Efficacy of therapist-delivered transdiagnostic CBT for patients with persistent physical symptoms in secondary care: a randomised controlled trial
Published online by Cambridge University Press: 31 May 2021

Trudie Chalder
Open the ORCID record for Trudie Chalder [Opens in a new window]
,
Meenal Patel
,
Matthew Hotopf
,
Rona Moss-Morris
,
Mark Ashworth
,
Katie Watts
,
Anthony S. David
,
Paul McCrone
,
Mujtaba Husain
,
Toby Garrood
,
Kirsty James
and
Sabine Landau

Abstract
Background
Medically unexplained symptoms otherwise referred to as persistent physical symptoms (PPS) are debilitating to patients. As many specific PPS syndromes share common behavioural, cognitive, and affective influences, transdiagnostic treatments might be effective for this patient group. We evaluated the clinical efficacy and cost-effectiveness of a therapist-delivered, transdiagnostic cognitive behavioural intervention (TDT-CBT) plus (+) standard medical care (SMC) v. SMC alone for the treatment of patients with PPS in secondary medical care.

Methods
A two-arm randomised controlled trial, with measurements taken at baseline and at 9, 20, 40- and 52-weeks post randomisation. The primary outcome measure was the Work and Social Adjustment Scale (WSAS) at 52 weeks. Secondary outcomes included mood (PHQ-9 and GAD-7), symptom severity (PHQ-15), global measure of change (CGI), and the Persistent Physical Symptoms Questionnaire (PPSQ).

Results
We randomised 324 patients and 74% were followed up at 52 weeks. The difference between groups was not statistically significant for the primary outcome (WSAS at 52 weeks: estimated difference −1.48 points, 95% confidence interval from −3.44 to 0.48, p = 0.139). However, the results indicated that some secondary outcomes had a treatment effect in favour of TDT-CBT + SMC with three outcomes showing a statistically significant difference between groups. These were WSAS at 20 weeks (p = 0.016) at the end of treatment and the PHQ-15 (p = 0.013) and CGI at 52 weeks (p = 0.011).

Conclusion
We have preliminary evidence that TDT-CBT + SMC may be helpful for people with a range of PPS. However, further study is required to maximise or maintain effects seen at end of treatment.

Keywords
Cognitive behavioural therapy (CBT)
medically unexplained symptoms
persistent physical symptoms
randomised controlled trial (RCT)
secondary medical care
transdiagnostic

Open access paper.

 

[Adrian]

However, the results indicated that some secondary outcomes had a treatment effect in favour of TDT-CBT + SMC with three outcomes showing a statistically significant difference between groups.

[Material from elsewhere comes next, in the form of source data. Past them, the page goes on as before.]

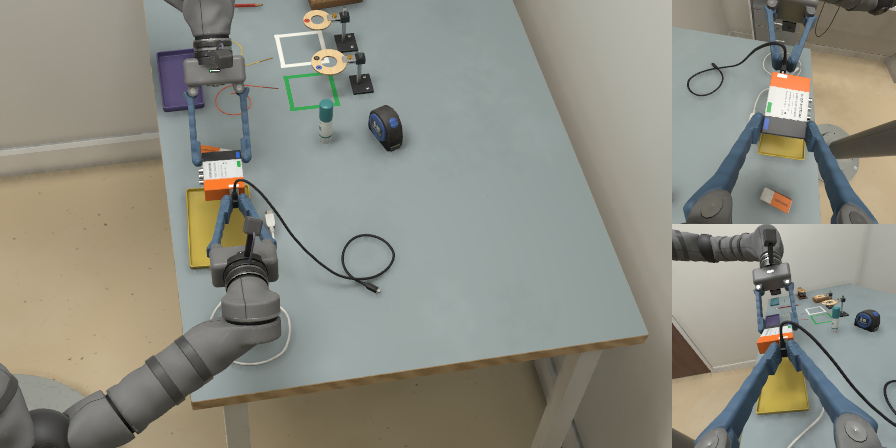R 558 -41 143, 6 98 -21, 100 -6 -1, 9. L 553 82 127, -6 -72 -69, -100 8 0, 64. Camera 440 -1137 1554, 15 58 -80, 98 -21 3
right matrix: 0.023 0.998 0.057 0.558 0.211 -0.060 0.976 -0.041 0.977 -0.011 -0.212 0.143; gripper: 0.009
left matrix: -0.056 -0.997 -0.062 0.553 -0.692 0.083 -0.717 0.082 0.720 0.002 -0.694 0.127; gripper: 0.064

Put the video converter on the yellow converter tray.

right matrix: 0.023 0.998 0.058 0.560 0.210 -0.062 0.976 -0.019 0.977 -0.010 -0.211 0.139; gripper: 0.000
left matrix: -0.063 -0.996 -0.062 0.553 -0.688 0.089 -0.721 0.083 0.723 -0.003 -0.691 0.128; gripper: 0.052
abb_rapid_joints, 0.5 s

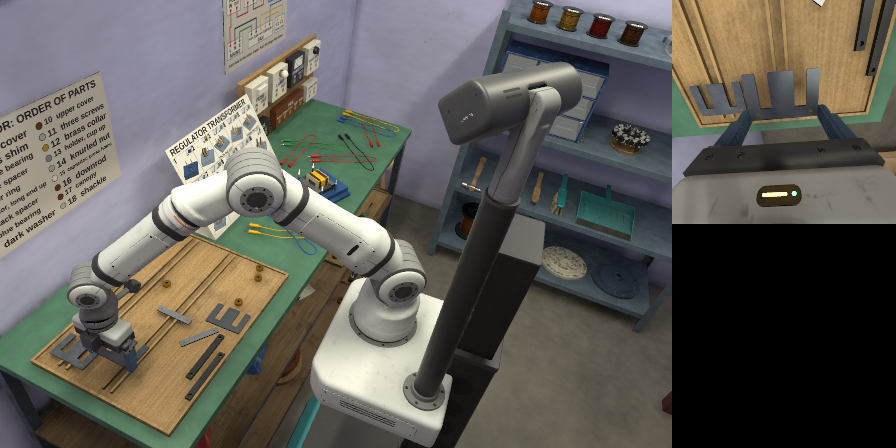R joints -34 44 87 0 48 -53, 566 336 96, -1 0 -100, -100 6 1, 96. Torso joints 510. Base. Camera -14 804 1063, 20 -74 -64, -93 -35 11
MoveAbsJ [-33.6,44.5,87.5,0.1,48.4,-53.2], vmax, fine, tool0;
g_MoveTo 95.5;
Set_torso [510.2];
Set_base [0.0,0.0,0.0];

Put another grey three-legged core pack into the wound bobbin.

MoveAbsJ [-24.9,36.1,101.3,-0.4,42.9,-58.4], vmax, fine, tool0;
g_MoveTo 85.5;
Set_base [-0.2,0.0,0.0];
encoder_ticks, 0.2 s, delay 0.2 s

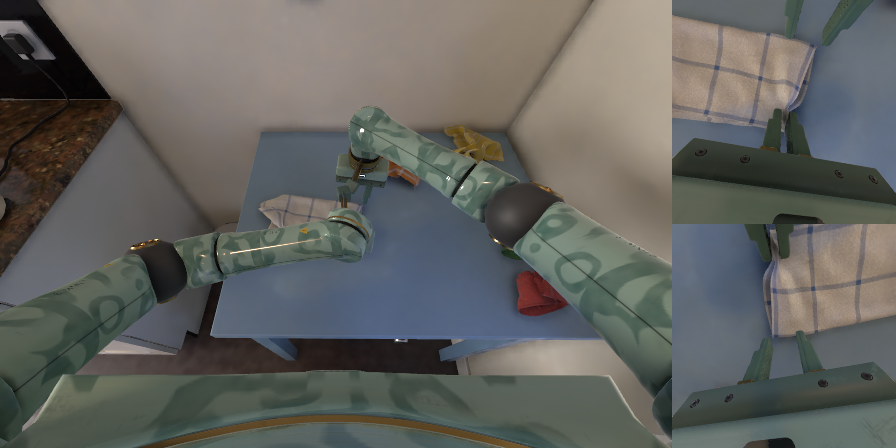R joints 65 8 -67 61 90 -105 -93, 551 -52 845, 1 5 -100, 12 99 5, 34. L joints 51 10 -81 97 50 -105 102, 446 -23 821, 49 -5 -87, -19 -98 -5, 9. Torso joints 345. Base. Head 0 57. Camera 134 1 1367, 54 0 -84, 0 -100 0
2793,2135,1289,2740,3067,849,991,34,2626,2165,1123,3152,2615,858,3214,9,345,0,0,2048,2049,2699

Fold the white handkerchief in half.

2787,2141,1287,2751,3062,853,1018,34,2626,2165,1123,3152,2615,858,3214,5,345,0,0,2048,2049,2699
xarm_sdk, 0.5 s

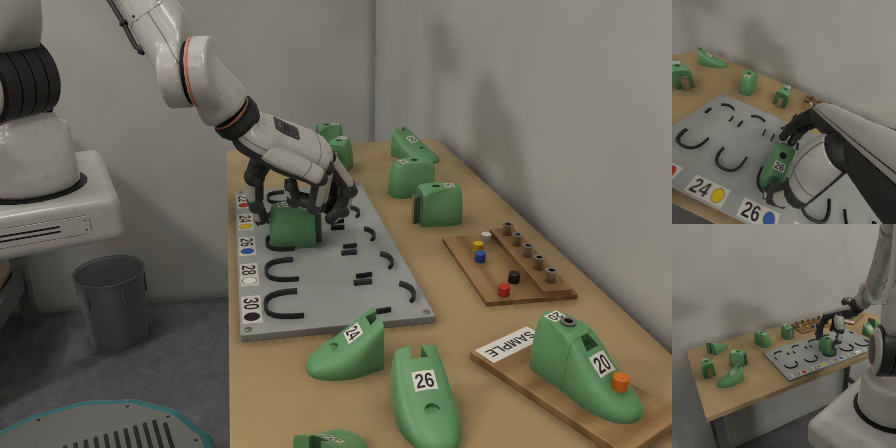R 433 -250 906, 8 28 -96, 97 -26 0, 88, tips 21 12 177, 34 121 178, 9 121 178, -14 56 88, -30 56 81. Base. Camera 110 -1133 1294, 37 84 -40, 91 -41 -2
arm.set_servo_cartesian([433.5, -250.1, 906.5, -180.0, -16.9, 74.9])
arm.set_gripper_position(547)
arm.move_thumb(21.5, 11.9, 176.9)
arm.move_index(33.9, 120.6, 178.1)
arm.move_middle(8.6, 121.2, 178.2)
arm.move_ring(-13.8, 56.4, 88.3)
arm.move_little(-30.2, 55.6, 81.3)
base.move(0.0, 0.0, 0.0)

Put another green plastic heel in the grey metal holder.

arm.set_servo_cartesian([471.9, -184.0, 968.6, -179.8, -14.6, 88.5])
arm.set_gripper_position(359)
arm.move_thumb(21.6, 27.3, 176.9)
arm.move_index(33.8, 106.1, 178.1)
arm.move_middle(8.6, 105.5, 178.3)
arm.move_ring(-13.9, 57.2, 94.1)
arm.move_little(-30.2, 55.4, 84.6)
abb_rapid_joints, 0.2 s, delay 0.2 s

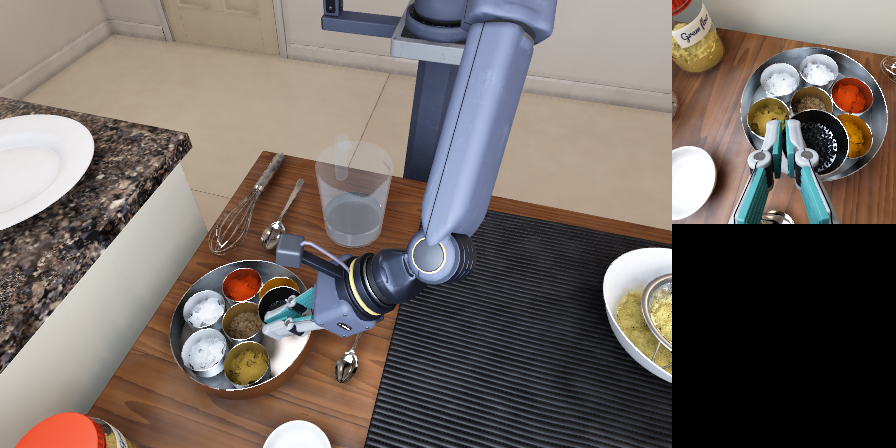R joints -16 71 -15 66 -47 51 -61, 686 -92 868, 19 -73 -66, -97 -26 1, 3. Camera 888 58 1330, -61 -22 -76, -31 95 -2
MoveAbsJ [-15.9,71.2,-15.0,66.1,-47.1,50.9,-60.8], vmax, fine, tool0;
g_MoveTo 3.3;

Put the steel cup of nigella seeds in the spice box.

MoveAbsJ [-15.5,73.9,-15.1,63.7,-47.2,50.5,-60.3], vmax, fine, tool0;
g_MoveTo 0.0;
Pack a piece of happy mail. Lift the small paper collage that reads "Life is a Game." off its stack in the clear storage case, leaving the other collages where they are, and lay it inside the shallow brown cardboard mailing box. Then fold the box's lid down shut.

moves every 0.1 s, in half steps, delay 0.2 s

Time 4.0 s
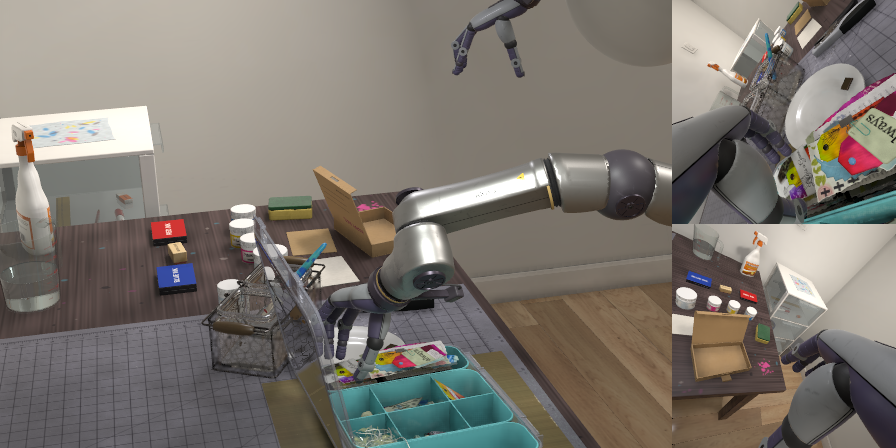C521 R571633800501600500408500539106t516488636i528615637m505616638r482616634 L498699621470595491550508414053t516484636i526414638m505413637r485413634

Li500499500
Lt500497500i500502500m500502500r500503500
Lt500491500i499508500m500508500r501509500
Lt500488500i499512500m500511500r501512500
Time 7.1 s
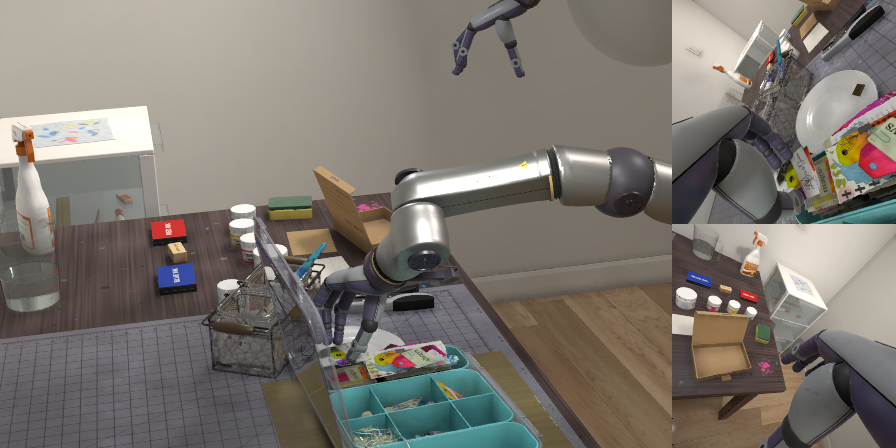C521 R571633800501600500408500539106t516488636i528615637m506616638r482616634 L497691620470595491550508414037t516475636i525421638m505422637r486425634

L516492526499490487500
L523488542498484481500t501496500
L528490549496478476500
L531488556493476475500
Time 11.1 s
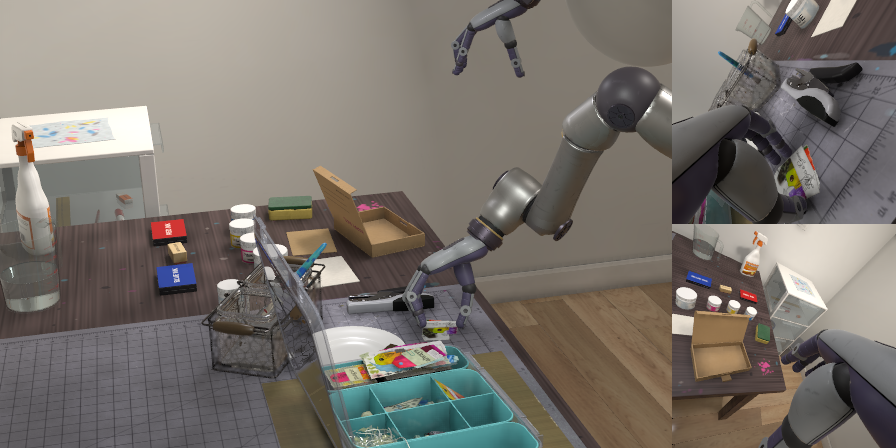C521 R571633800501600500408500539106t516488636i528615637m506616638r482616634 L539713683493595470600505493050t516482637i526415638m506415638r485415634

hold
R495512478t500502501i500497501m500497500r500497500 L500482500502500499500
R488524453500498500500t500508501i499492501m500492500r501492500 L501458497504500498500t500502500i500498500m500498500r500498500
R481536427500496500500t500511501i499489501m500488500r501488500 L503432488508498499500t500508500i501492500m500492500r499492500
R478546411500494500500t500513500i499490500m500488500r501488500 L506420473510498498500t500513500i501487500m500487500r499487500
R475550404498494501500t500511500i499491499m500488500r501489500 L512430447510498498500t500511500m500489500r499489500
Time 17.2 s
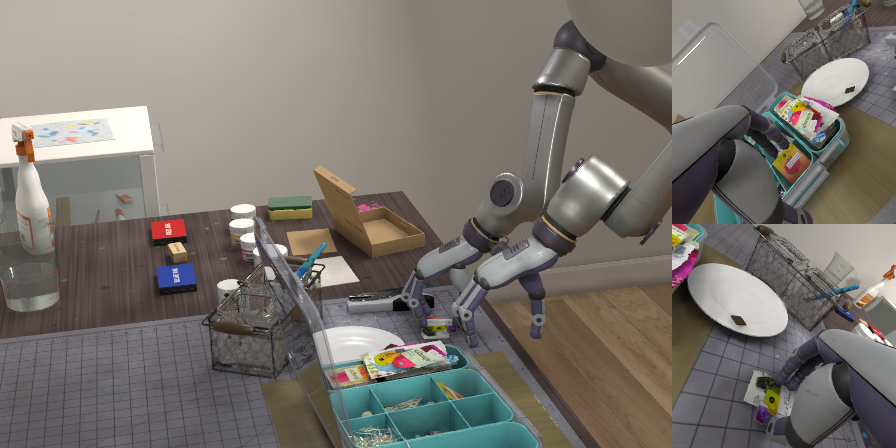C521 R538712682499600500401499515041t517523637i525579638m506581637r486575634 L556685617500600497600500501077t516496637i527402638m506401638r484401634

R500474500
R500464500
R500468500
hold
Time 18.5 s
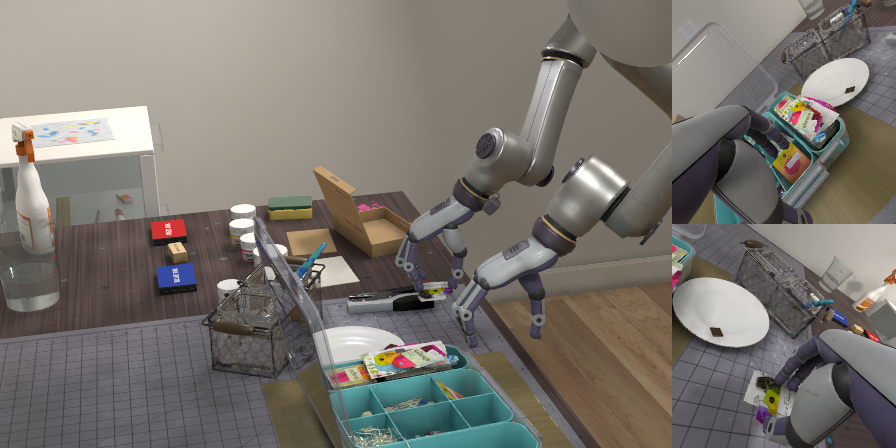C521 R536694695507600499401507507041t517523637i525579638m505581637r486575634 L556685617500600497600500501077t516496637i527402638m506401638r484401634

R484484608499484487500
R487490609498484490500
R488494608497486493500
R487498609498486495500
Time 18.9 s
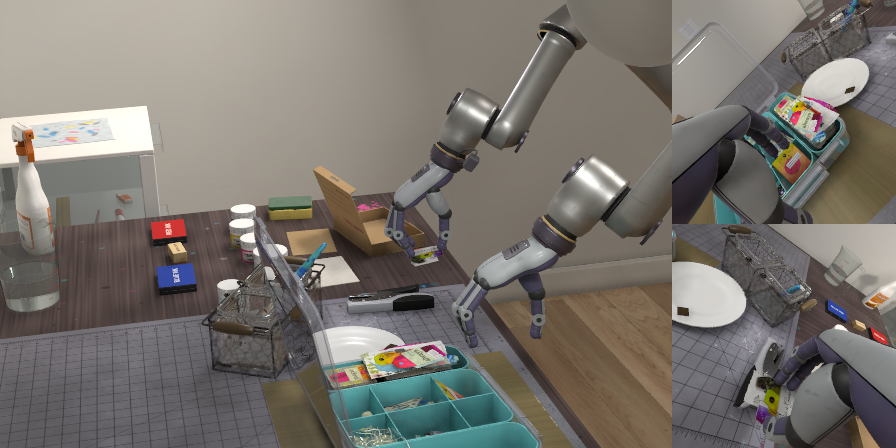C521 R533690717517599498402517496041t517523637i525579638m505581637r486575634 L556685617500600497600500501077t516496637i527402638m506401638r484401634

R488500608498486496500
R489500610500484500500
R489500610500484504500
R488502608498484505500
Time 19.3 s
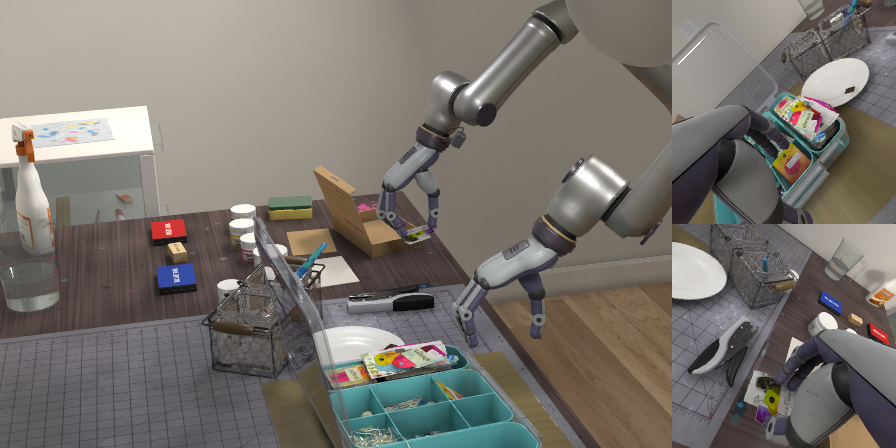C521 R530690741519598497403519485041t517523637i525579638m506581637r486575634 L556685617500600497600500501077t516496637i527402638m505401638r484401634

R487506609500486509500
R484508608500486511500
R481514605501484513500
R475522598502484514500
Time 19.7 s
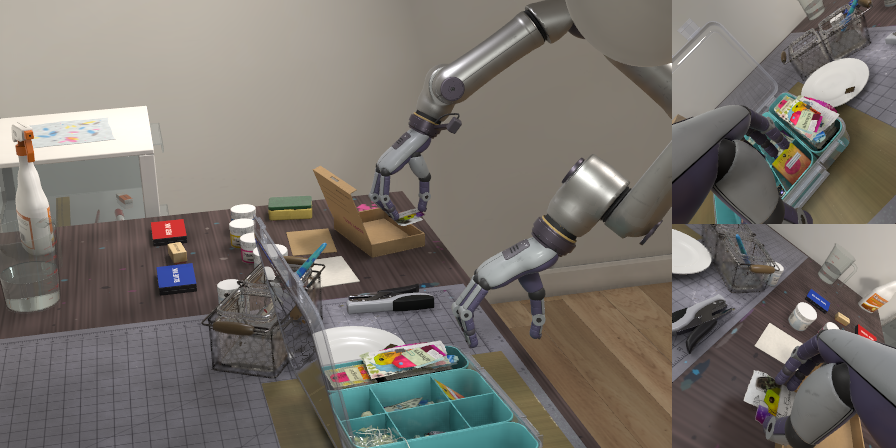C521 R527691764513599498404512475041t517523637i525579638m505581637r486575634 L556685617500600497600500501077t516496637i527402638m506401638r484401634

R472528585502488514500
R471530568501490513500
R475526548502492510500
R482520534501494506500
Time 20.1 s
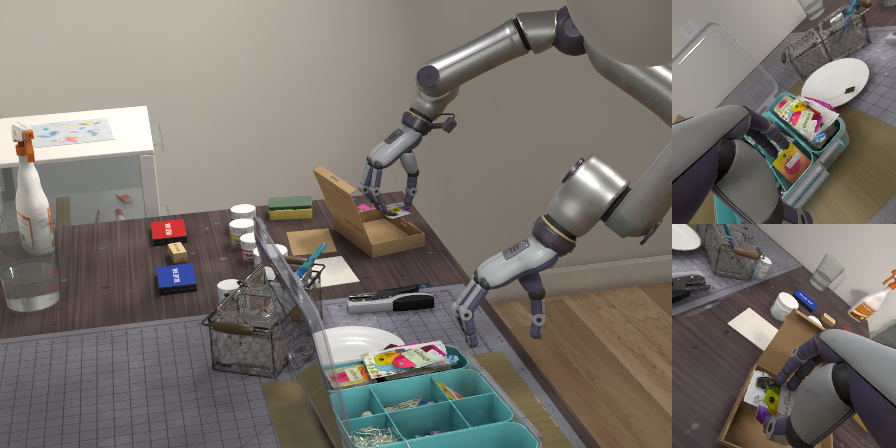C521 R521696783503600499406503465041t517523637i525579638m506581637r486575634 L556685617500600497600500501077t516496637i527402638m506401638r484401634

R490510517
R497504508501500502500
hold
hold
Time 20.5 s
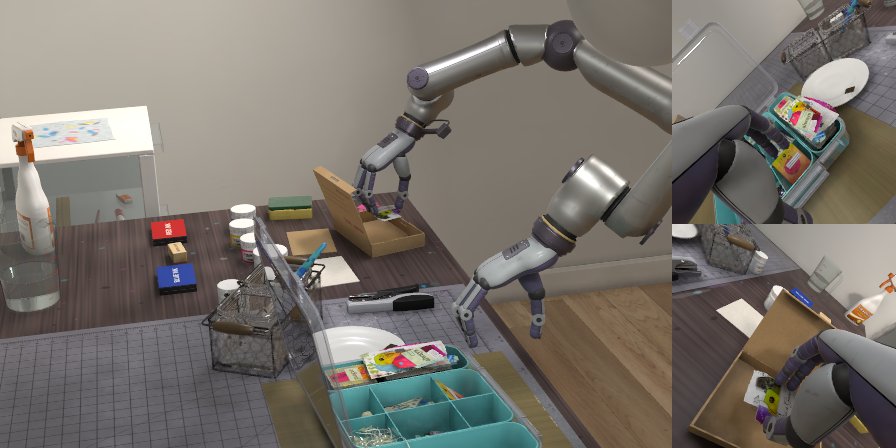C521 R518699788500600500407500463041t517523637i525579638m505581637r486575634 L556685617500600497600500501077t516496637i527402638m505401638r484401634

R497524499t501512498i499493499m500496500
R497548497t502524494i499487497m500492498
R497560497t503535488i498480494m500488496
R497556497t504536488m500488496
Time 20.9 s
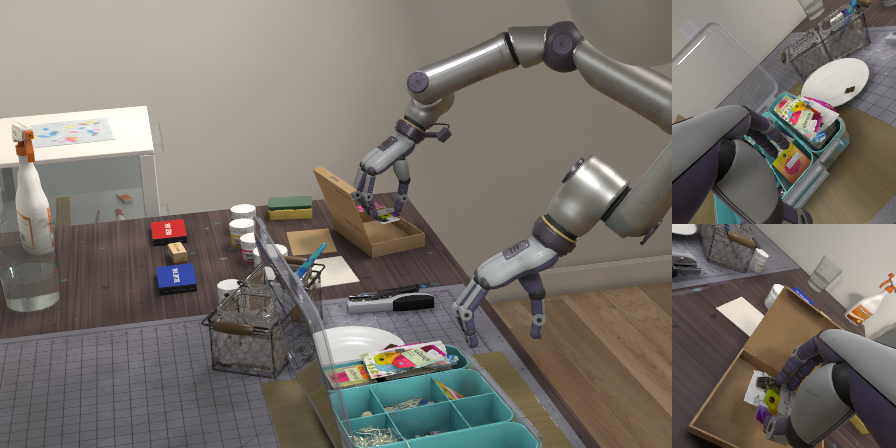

I assume they have not adjusted their significance tests for the number of secondary outcomes they are looking at - they don't mention that they do. Not sure what is normal but if they are claiming results based on it it looks dodgy.


I

 

[Esther12]

So this is related to the PRINCE trial, but not the PRINCE trial?: https://www.centerwatch.com/clinica...physical-symptoms-pps-prince-secondary-trial/

https://clinicaltrials.gov/ct2/show/NCT02444520

 

[Sam Carter]

So this is related to the PRINCE trial, but not the PRINCE trial?: https://www.centerwatch.com/clinica...physical-symptoms-pps-prince-secondary-trial/

https://clinicaltrials.gov/ct2/show/NCT02444520

I think there are two PRINCE trials?

PRINCE primary (as in primary care) and the one above, PRINCE secondary.

 

[Esther12]

I think there are two PRINCE trials?

PRINCE primary (as in primary care) and the one above, PRINCE secondary.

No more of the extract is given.